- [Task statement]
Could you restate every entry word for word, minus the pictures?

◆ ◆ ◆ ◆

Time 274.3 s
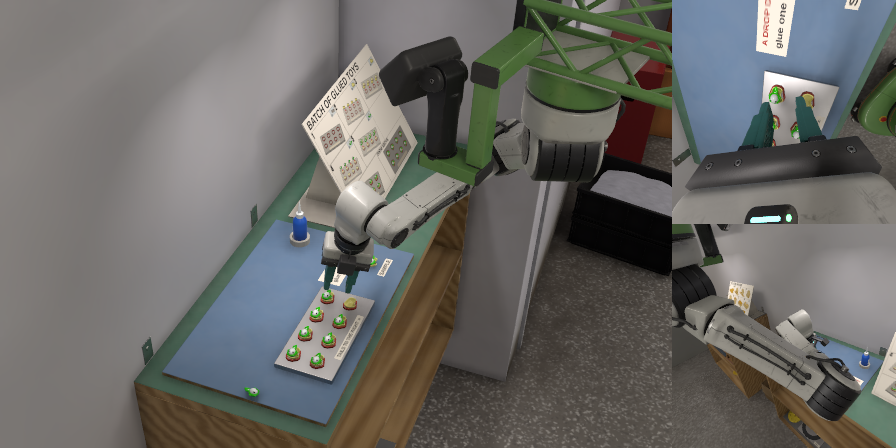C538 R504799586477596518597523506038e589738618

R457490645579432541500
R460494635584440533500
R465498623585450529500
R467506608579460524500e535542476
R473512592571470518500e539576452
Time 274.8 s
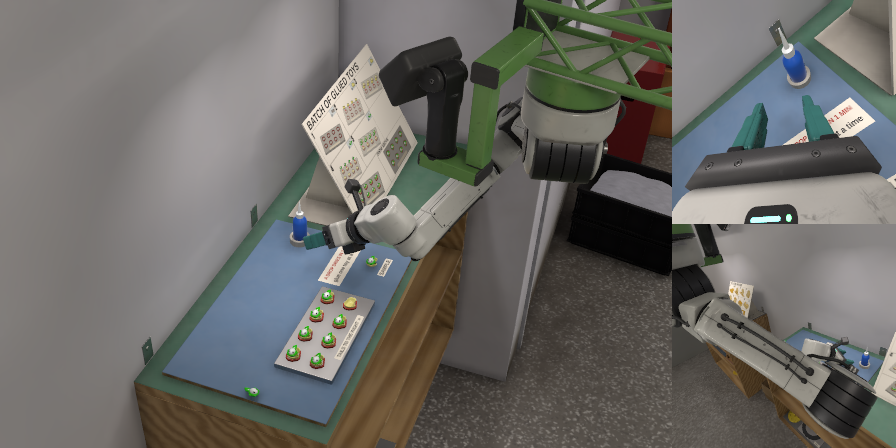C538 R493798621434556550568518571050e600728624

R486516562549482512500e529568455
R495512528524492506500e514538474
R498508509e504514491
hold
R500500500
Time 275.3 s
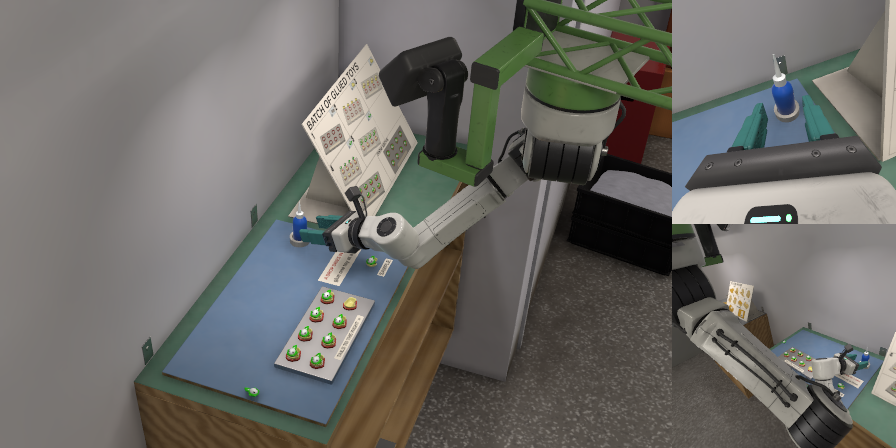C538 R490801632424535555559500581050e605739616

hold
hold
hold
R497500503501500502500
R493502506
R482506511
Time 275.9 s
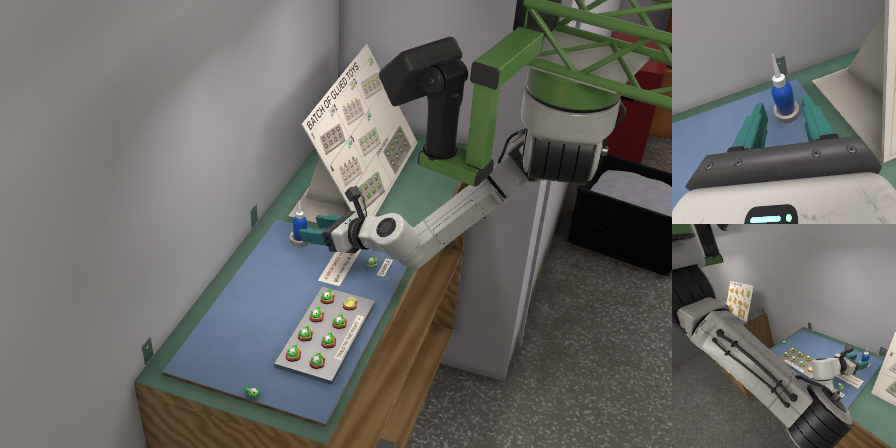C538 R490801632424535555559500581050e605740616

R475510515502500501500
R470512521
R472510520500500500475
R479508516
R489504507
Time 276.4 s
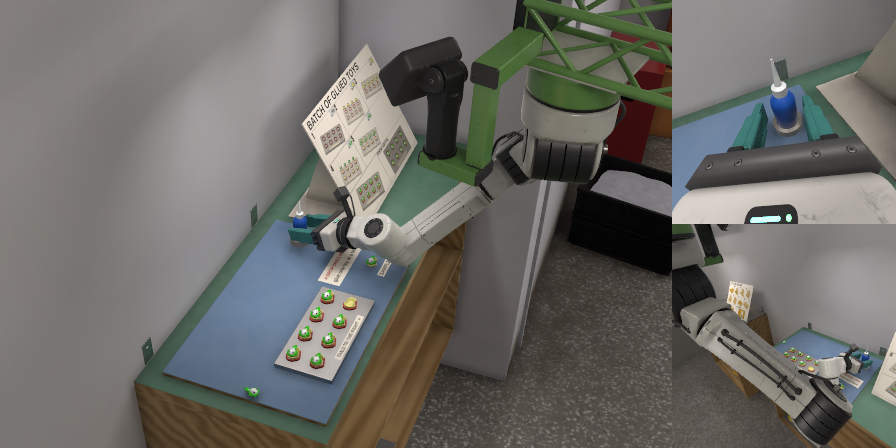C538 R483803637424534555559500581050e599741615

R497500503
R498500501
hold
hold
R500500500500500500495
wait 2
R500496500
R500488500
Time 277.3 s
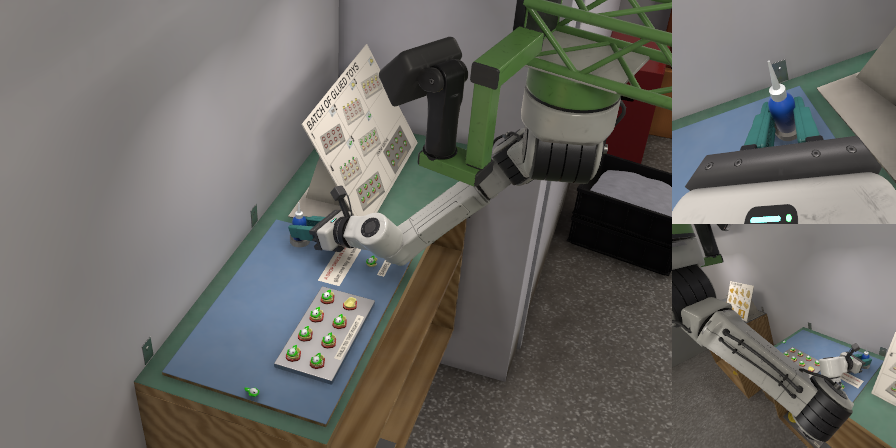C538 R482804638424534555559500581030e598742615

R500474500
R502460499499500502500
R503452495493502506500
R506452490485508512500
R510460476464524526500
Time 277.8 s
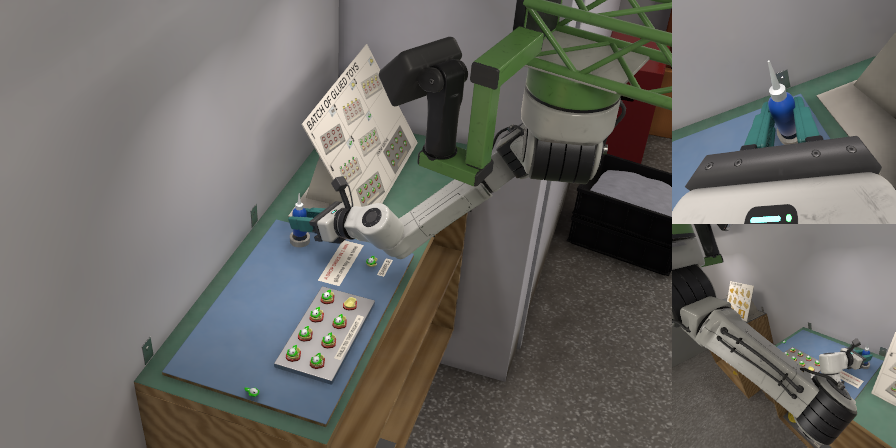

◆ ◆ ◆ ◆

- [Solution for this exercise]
Time 274.3 s
C538 R504799586477596518597523506038e589738618

R457490645579432541500
R460494635584440533500
R465498623585450529500
R467506608579460524500e535542476
R473512592571470518500e539576452
Time 274.8 s
C538 R493798621434556550568518571050e600728624

R486516562549482512500e529568455
R495512528524492506500e514538474
R498508509e504514491
hold
R500500500
Time 275.3 s
C538 R490801632424535555559500581050e605739616

hold
hold
hold
R497500503501500502500
R493502506
R482506511
Time 275.9 s
C538 R490801632424535555559500581050e605740616

R475510515502500501500
R470512521
R472510520500500500475
R479508516
R489504507
Time 276.4 s
C538 R483803637424534555559500581050e599741615

R497500503
R498500501
hold
hold
R500500500500500500495
wait 2
R500496500
R500488500
Time 277.3 s
C538 R482804638424534555559500581030e598742615

R500474500
R502460499499500502500
R503452495493502506500
R506452490485508512500
R510460476464524526500
Time 277.8 s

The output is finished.